Put the Opencua on the test
The researchers applied the OpenCua framework to coach plenty of open source VLMs, including variants of QWen and Kimi-VL, with the parameter sizes of three to 32 billion 32 billion. The models were rated in plenty of online and offline benchmarks that test their ability to perform tasks and understand GUI.
The 32-billion parameter model OPENCUA-32B has set a brand new state-of-the-art success rate under open source models on the Osworld-verified benchmark. It also exceeded the CUA on GPT-4O from Openaai and significantly exceeded the performance gap with the leading proprietary models from Anthropic.

For corporate developers and product leaders, research offers several necessary findings. The OpenCUA method is mostly applicable and improves performance in models with different architectures (each densely and tight and experts) and sizes. The trained agents also show a robust generalization and achieve well in quite a lot of tasks and operating systems.

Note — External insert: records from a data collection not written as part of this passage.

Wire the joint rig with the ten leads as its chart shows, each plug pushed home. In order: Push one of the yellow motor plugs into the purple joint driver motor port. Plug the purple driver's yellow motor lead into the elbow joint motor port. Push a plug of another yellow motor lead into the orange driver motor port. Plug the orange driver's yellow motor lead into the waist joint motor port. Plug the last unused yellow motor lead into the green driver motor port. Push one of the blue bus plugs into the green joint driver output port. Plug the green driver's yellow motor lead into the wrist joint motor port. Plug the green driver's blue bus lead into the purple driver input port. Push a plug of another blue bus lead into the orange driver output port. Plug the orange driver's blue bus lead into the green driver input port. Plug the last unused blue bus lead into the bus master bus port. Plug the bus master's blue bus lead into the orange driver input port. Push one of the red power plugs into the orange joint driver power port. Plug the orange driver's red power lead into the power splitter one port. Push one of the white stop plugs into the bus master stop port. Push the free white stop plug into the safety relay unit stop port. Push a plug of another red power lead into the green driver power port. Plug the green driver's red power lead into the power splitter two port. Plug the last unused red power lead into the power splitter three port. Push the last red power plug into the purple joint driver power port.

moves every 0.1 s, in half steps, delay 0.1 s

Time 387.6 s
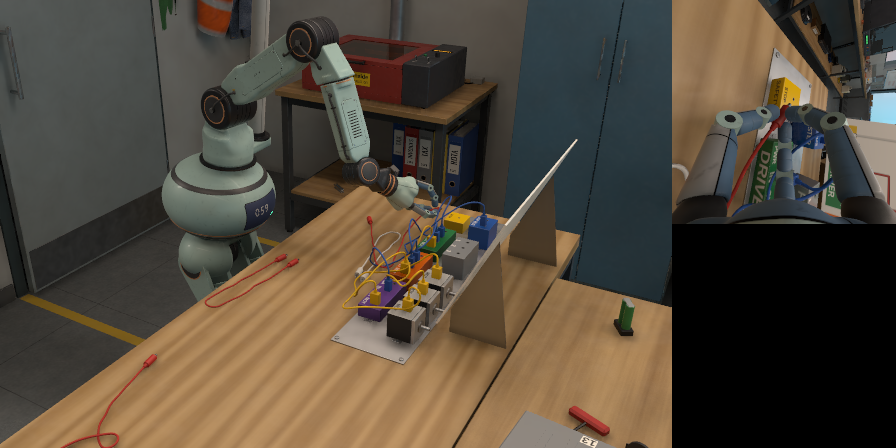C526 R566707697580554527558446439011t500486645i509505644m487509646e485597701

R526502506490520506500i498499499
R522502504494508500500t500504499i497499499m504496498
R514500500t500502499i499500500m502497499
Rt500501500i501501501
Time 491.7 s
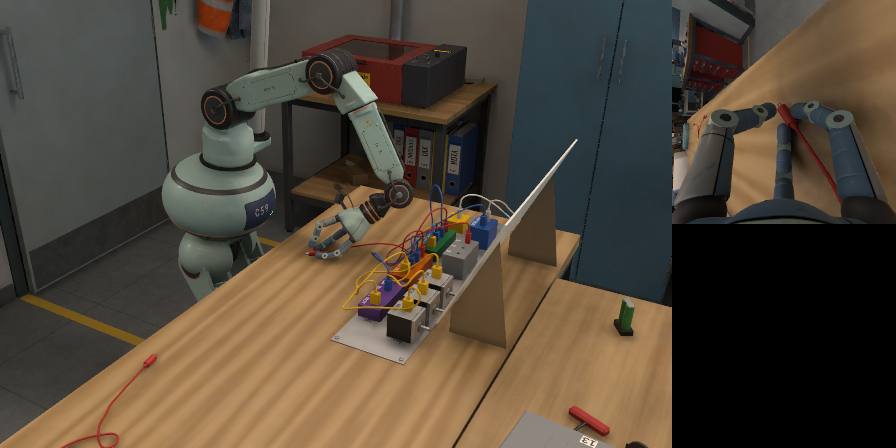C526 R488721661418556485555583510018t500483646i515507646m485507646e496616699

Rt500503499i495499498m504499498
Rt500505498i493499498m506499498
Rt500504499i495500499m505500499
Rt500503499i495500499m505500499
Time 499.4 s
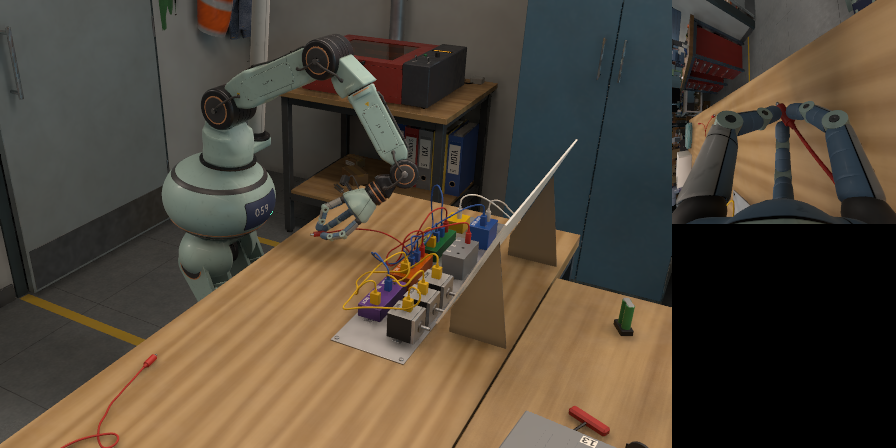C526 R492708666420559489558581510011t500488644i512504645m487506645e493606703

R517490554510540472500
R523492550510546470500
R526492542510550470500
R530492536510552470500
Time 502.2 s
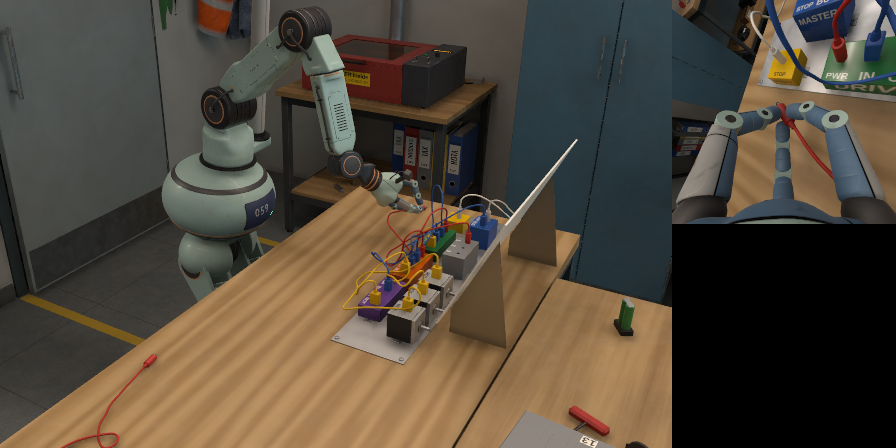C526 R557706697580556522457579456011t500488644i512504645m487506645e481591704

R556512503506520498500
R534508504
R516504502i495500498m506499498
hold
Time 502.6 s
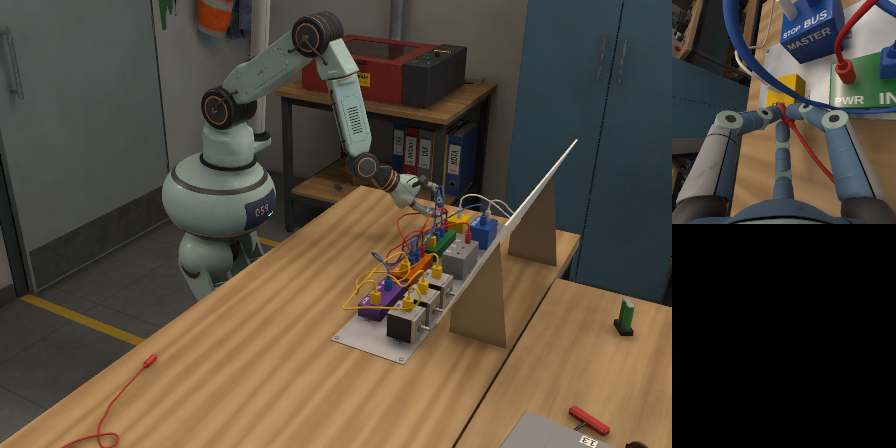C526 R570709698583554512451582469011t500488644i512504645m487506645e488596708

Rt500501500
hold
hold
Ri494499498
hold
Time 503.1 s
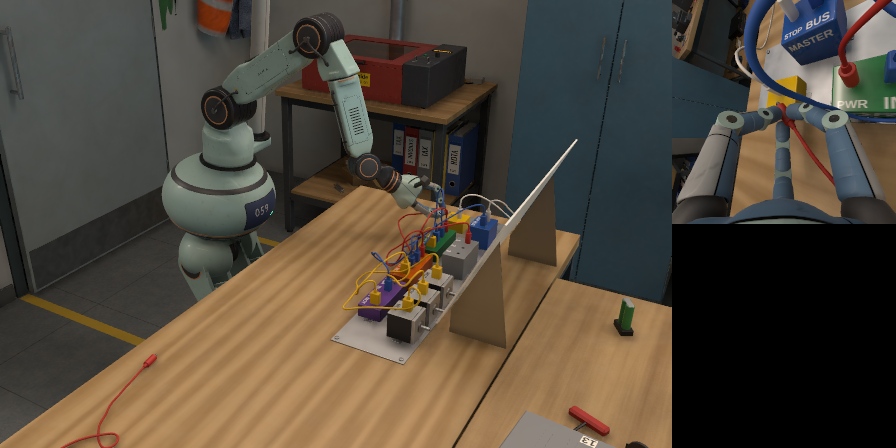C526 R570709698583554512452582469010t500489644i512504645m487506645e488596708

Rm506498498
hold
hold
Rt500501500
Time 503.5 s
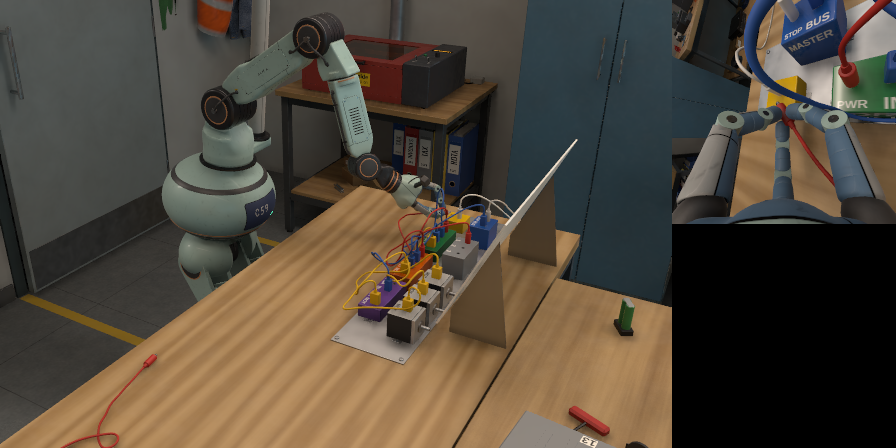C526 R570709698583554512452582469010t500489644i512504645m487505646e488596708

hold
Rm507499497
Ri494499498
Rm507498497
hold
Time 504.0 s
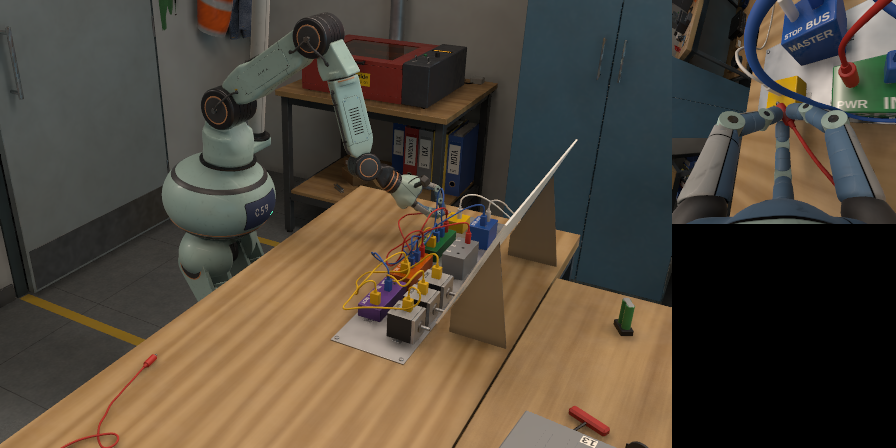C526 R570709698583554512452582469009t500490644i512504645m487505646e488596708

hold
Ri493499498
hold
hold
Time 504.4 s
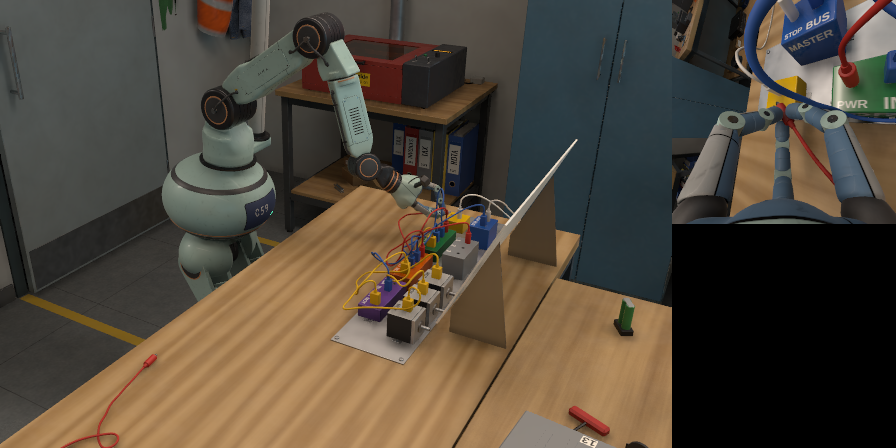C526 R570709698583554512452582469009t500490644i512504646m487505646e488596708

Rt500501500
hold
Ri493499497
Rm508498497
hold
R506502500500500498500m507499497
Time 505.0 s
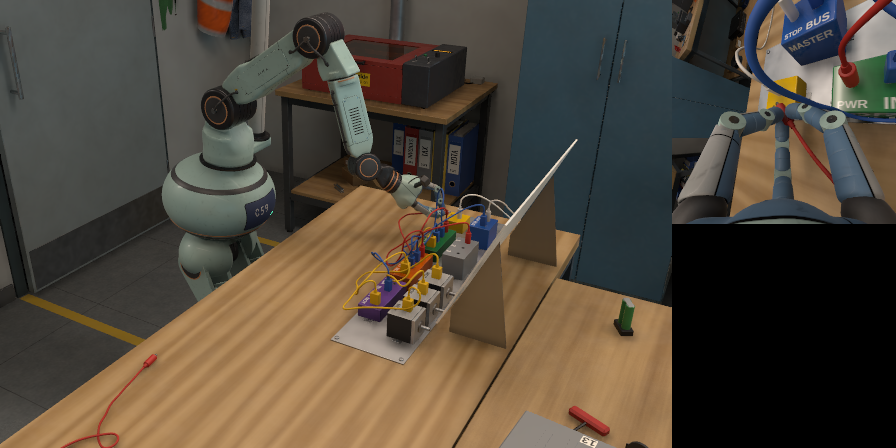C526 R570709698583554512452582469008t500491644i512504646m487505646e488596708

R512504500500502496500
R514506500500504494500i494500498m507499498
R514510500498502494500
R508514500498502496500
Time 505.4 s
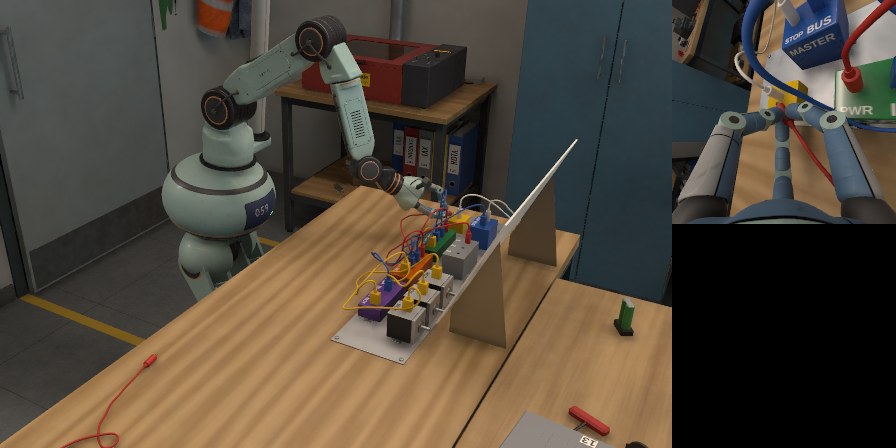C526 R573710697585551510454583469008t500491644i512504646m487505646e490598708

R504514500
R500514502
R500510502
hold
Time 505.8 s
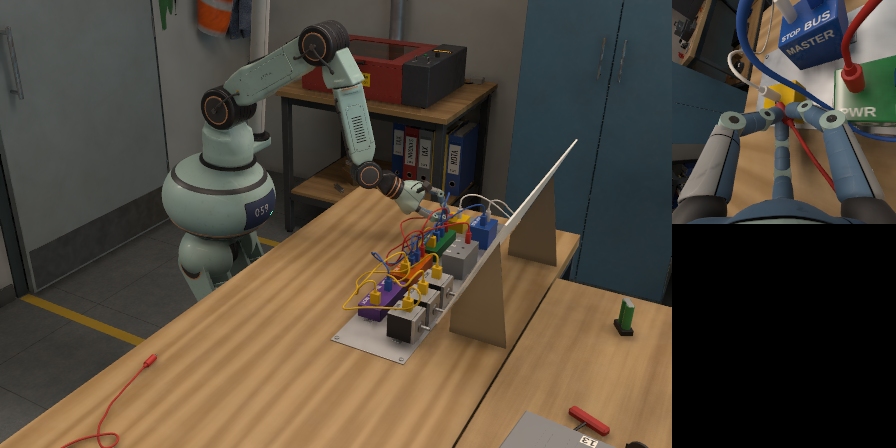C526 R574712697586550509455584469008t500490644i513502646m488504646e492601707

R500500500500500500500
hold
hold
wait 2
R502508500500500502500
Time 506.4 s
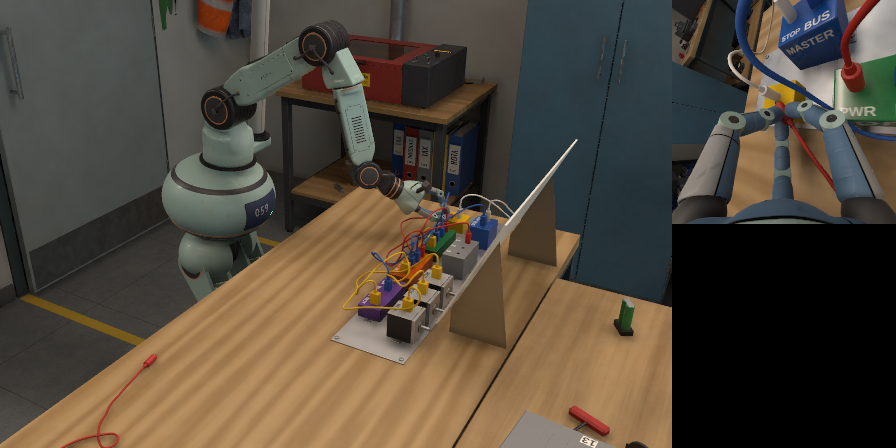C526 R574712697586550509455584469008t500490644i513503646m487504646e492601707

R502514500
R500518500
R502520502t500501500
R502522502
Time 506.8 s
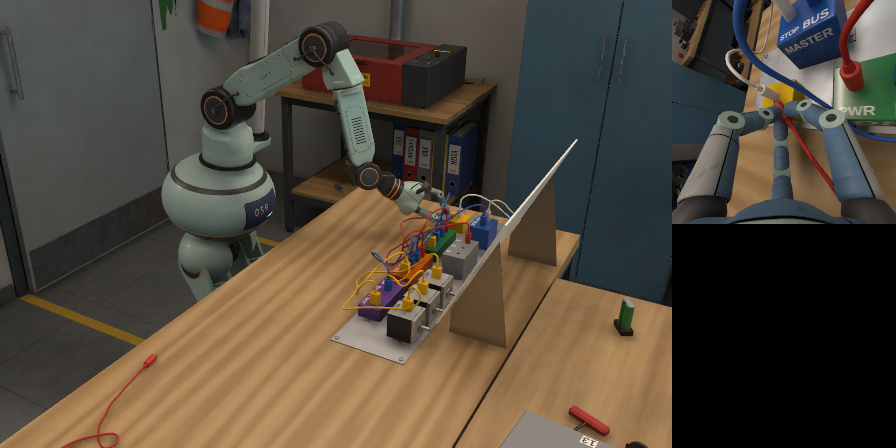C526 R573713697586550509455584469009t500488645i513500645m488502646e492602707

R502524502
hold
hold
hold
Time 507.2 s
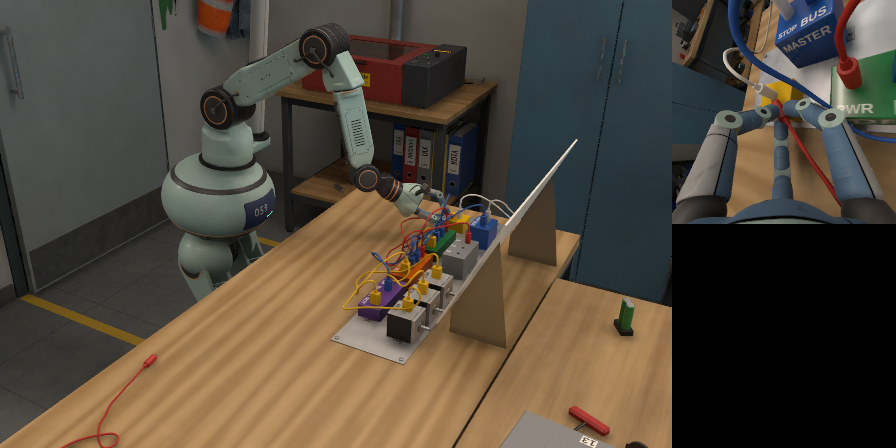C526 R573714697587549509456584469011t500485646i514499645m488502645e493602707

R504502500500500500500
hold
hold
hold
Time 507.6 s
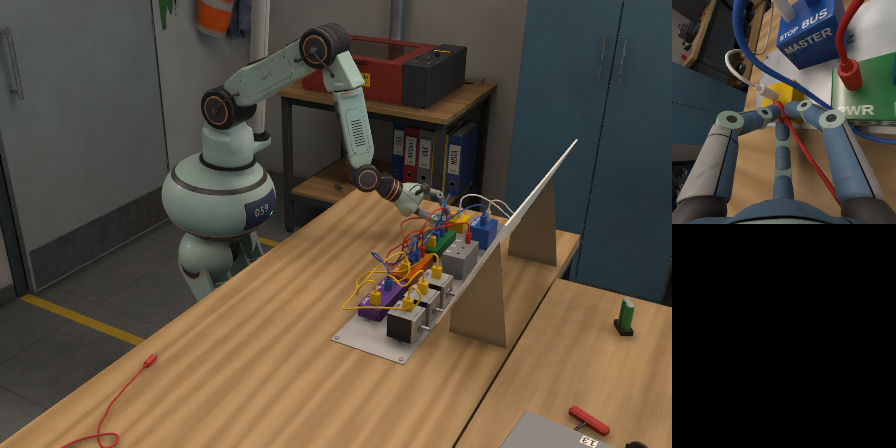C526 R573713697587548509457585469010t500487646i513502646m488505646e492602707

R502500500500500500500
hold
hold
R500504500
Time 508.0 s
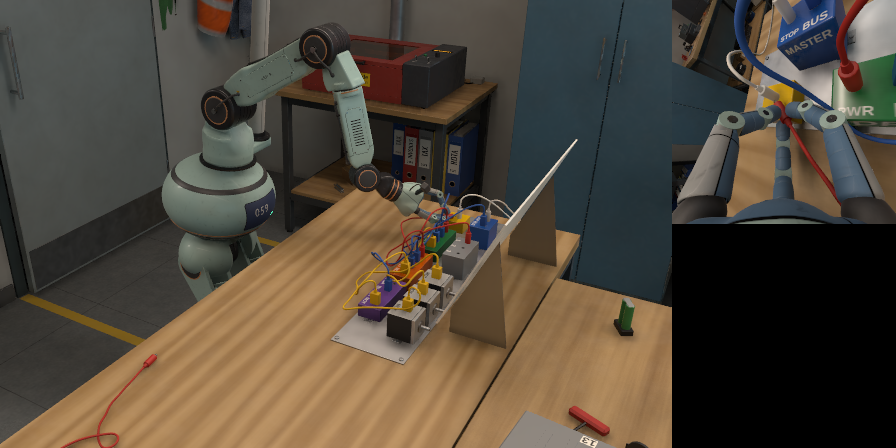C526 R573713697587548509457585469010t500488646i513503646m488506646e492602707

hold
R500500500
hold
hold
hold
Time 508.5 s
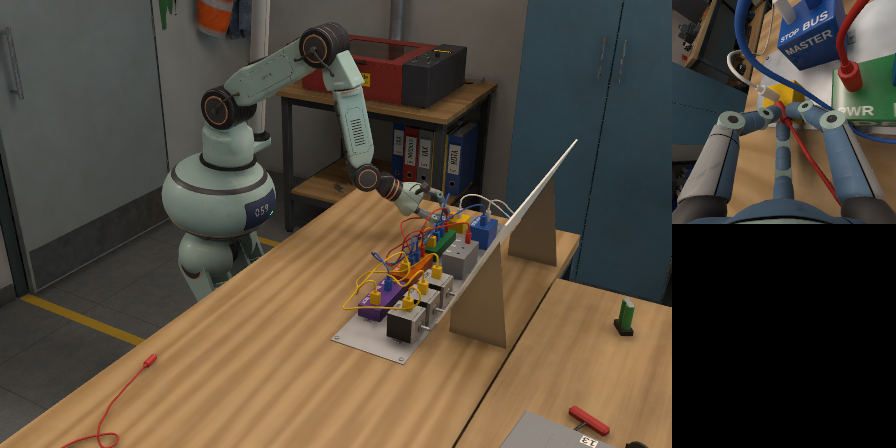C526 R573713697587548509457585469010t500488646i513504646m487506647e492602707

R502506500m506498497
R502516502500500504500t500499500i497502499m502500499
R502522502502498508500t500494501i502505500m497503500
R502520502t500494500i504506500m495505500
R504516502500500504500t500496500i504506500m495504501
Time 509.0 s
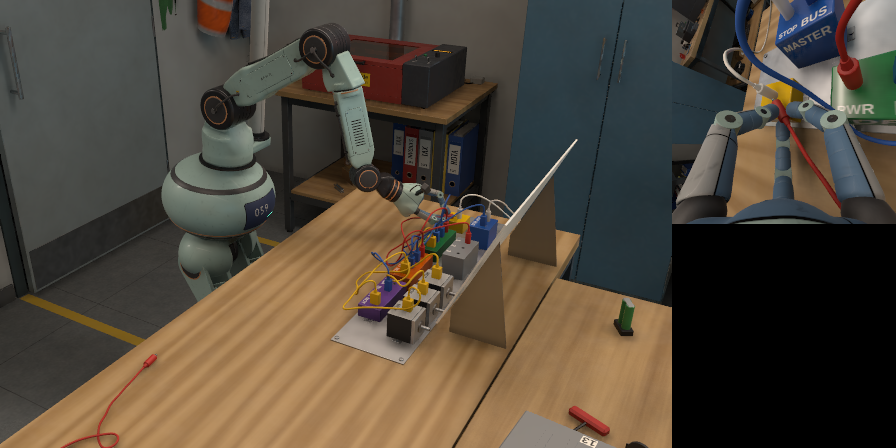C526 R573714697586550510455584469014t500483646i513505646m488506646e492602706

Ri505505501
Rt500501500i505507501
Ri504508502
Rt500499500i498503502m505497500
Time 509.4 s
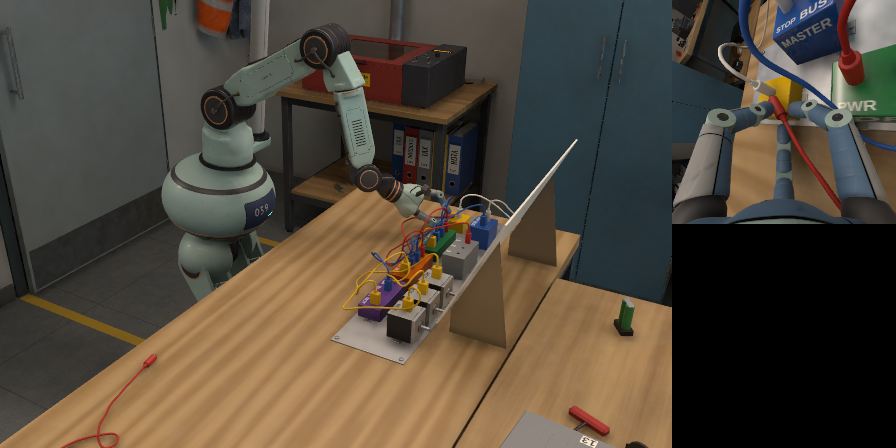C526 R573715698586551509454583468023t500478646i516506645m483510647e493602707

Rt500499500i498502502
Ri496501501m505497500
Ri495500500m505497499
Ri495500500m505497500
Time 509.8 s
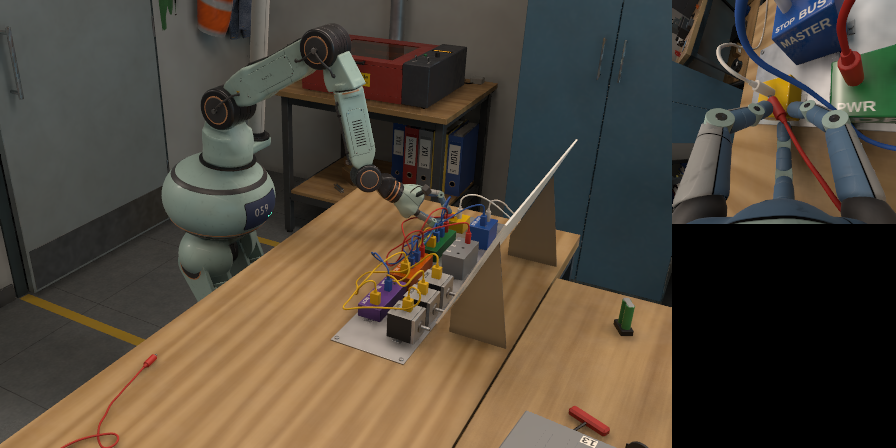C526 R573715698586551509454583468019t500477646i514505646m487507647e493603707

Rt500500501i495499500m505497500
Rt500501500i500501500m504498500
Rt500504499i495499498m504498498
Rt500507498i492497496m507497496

According to Wang, the framework is especially suitable for automation of repetitive, labor-intensive corporate workflows. “In the Agentnet data record, for instance, we record some demonstrations of the beginning of EC2 instances on Amazon AWS and the configuration of annotation parameters on Mturk,” he told Venturebeat. “These tasks include many sequential steps, but follow repeatable patterns.”
However, Wang stated that bridging the gap into the live provision requires necessary challenges when it comes to security and reliability. “The biggest challenge in real provision is security and reliability: the agent must avoid mistakes that by chance change the system settings or trigger harmful unwanted effects beyond the intended task,” he said.
The researchers published them codePresent Data recordAnd Weights on your models.
If open source agents based on frameworks comparable to Opencua are capable of further develop the connection between knowledge staff and their computers. Wang presents a future by which the power of complex software becomes less necessary than the power to obviously formulate the goals of an AI agent.
He described two essential work modes: “Offline automation, by which the agent uses its broader software knowledge to pursue a task of end-to-end” and “online cooperation, by which the agent reacts in real time and works next to humans, much like a colleague”. Basically, people will deliver strategic “what”, while increasingly sophisticated AI agents treat the operational “how”.